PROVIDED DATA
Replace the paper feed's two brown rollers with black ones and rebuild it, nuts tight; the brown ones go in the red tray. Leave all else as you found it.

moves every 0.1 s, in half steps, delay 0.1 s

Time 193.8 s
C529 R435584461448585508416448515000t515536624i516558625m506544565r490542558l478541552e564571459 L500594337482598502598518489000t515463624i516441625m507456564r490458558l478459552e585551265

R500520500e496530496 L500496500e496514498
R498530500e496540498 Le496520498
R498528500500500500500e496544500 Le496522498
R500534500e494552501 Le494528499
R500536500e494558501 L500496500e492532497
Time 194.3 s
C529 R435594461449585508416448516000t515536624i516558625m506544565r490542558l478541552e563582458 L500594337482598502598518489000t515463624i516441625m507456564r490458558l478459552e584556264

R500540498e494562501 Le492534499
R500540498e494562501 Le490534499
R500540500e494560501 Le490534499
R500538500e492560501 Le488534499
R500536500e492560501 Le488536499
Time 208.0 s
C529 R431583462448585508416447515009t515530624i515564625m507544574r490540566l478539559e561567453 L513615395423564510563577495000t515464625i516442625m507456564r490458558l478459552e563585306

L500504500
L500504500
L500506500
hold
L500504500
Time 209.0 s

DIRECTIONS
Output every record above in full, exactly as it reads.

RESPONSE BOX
Replace the paper feed's two brown rollers with black ones and rebuild it, nuts tight; the brown ones go in the red tray. Leave all else as you found it.

moves every 0.1 s, in half steps, delay 0.1 s

Time 193.8 s
C529 R435584461448585508416448515000t515536624i516558625m506544565r490542558l478541552e564571459 L500594337482598502598518489000t515463624i516441625m507456564r490458558l478459552e585551265

R500520500e496530496 L500496500e496514498
R498530500e496540498 Le496520498
R498528500500500500500e496544500 Le496522498
R500534500e494552501 Le494528499
R500536500e494558501 L500496500e492532497
Time 194.3 s
C529 R435594461449585508416448516000t515536624i516558625m506544565r490542558l478541552e563582458 L500594337482598502598518489000t515463624i516441625m507456564r490458558l478459552e584556264

R500540498e494562501 Le492534499
R500540498e494562501 Le490534499
R500540500e494560501 Le490534499
R500538500e492560501 Le488534499
R500536500e492560501 Le488536499
Time 208.0 s
C529 R431583462448585508416447515009t515530624i515564625m507544574r490540566l478539559e561567453 L513615395423564510563577495000t515464625i516442625m507456564r490458558l478459552e563585306

L500504500
L500504500
L500506500
hold
L500504500
Time 209.0 s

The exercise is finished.